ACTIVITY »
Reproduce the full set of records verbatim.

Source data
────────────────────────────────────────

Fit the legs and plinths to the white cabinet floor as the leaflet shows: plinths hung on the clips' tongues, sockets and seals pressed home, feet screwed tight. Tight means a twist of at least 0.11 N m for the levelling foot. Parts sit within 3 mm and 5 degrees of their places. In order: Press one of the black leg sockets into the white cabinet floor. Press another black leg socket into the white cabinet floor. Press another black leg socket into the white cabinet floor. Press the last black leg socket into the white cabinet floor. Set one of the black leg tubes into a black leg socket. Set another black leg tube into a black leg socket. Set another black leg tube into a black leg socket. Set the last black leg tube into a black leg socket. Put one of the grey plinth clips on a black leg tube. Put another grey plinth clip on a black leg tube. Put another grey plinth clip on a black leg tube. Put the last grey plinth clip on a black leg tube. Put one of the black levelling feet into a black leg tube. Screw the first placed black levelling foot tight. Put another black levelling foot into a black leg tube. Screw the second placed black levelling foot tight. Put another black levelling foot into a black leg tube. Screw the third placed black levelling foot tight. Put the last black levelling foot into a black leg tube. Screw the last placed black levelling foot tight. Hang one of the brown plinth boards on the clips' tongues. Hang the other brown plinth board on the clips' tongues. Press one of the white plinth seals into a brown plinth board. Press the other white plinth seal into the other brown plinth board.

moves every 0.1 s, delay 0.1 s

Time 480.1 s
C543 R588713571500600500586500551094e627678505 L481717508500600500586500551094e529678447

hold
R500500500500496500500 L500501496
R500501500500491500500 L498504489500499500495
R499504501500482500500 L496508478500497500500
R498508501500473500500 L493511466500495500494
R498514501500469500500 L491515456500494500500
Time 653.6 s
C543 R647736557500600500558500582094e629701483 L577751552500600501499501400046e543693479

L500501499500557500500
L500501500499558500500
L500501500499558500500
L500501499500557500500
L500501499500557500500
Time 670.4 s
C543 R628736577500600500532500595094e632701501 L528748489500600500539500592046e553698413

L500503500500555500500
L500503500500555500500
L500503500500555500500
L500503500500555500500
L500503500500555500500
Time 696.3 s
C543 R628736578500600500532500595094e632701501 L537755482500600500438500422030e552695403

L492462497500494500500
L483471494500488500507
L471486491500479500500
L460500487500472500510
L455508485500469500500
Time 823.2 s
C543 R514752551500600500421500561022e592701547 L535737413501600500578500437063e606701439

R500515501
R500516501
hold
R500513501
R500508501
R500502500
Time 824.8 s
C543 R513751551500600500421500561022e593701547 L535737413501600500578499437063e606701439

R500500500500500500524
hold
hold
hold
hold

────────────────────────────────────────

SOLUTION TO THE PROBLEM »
Fit the legs and plinths to the white cabinet floor as the leaflet shows: plinths hung on the clips' tongues, sockets and seals pressed home, feet screwed tight. Tight means a twist of at least 0.11 N m for the levelling foot. Parts sit within 3 mm and 5 degrees of their places. In order: Press one of the black leg sockets into the white cabinet floor. Press another black leg socket into the white cabinet floor. Press another black leg socket into the white cabinet floor. Press the last black leg socket into the white cabinet floor. Set one of the black leg tubes into a black leg socket. Set another black leg tube into a black leg socket. Set another black leg tube into a black leg socket. Set the last black leg tube into a black leg socket. Put one of the grey plinth clips on a black leg tube. Put another grey plinth clip on a black leg tube. Put another grey plinth clip on a black leg tube. Put the last grey plinth clip on a black leg tube. Put one of the black levelling feet into a black leg tube. Screw the first placed black levelling foot tight. Put another black levelling foot into a black leg tube. Screw the second placed black levelling foot tight. Put another black levelling foot into a black leg tube. Screw the third placed black levelling foot tight. Put the last black levelling foot into a black leg tube. Screw the last placed black levelling foot tight. Hang one of the brown plinth boards on the clips' tongues. Hang the other brown plinth board on the clips' tongues. Press one of the white plinth seals into a brown plinth board. Press the other white plinth seal into the other brown plinth board.

moves every 0.1 s, delay 0.1 s

Time 480.1 s
C543 R588713571500600500586500551094e627678505 L481717508500600500586500551094e529678447

hold
R500500500500496500500 L500501496
R500501500500491500500 L498504489500499500495
R499504501500482500500 L496508478500497500500
R498508501500473500500 L493511466500495500494
R498514501500469500500 L491515456500494500500
Time 653.6 s
C543 R647736557500600500558500582094e629701483 L577751552500600501499501400046e543693479

L500501499500557500500
L500501500499558500500
L500501500499558500500
L500501499500557500500
L500501499500557500500
Time 670.4 s
C543 R628736577500600500532500595094e632701501 L528748489500600500539500592046e553698413

L500503500500555500500
L500503500500555500500
L500503500500555500500
L500503500500555500500
L500503500500555500500
Time 696.3 s
C543 R628736578500600500532500595094e632701501 L537755482500600500438500422030e552695403

L492462497500494500500
L483471494500488500507
L471486491500479500500
L460500487500472500510
L455508485500469500500
Time 823.2 s
C543 R514752551500600500421500561022e592701547 L535737413501600500578500437063e606701439

R500515501
R500516501
hold
R500513501
R500508501
R500502500
Time 824.8 s
C543 R513751551500600500421500561022e593701547 L535737413501600500578499437063e606701439

R500500500500500500524
hold
hold
hold
hold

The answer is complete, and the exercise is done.